Salmond resigned that day, declaring “my time as Leader is nearly over, but for Scotland, the campaign continues and the dream shall never die”.
Salmond returned to Westminster in 2015.
In some respects, he seemed more at home in the Commons than at Holyrood. The bigger stage appeared to appeal. Salmond was also a man who liked the trappings of importance – good restaurants, chauffeurs etcetera – and this was more readily available in London than in Edinburgh.
He lost his Gordon seat in 2017. In his 60s at this point, retirement was an option but not one he considered seriously.
It was around this time that his judgement came into question. Indeed, some colleagues were scathing of him in private. He hosted a show on the RT Channel (formerly Russia Today).
In 2018, he resigned from the SNP when allegations of sexual misconduct emerged. He successfully took the Scottish Government to court to prove the way civil servants handled complaints against him was tainted with bias.
His supporters believed that a cabal close to Sturgeon orchestrated a campaign to get him.
In 2019, in a move that left seasoned observers flabbergasted, he was charged with 14 offences including two counts of attempted rape. He was acquitted of all charges in March of 2020 after a two-week trial.
Although acquitted, the pre-trial publicity and embarrassing evidence about his behaviour, battered his reputation.
In March of 2021 he joined and then led the Alba Party but they performed miserably at the 2021 Scottish elections.

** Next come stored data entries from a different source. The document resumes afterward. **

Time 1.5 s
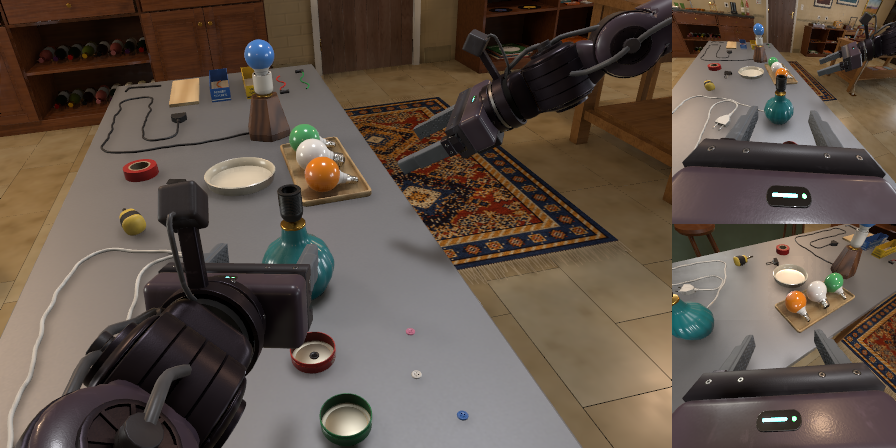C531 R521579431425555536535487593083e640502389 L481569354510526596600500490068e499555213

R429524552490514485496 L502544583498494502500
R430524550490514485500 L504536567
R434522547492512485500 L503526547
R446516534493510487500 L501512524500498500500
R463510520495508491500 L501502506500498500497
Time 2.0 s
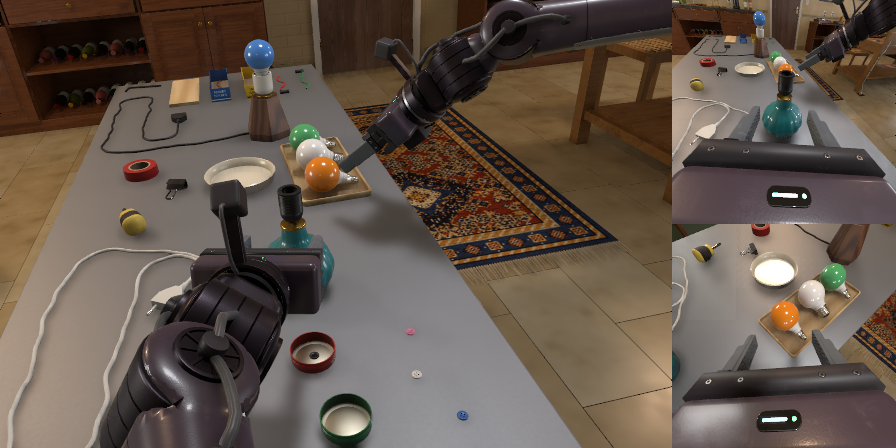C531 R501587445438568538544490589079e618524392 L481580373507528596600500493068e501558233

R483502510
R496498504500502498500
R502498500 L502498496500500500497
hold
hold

Salmond cut a forlorn figure at the count in Aberdeen. It was hard to believe that as he wandered around the count centre that he had once almost delivered a constitutional revolution.
The former Labour Prime Minister Harold Wilson (whom Salmond admired enormously), once said that he wanted to make his party, the natural party of government. One aspect of Salmond’s legacy is that he created the conditions that ensured that is what the SNP became in Scotland.
A natural leader who lived and breathed politics, he used all of his talents to achieve high office and become an enduring public figure, one of genuine historical note.
His personality foibles – a tendency to bully, a certain vanity and a love of the finer things in life, undoubtedly narrowed the range of those whose love for him was unconditional.
For all that, he is one of the most significant figures of the last half-century.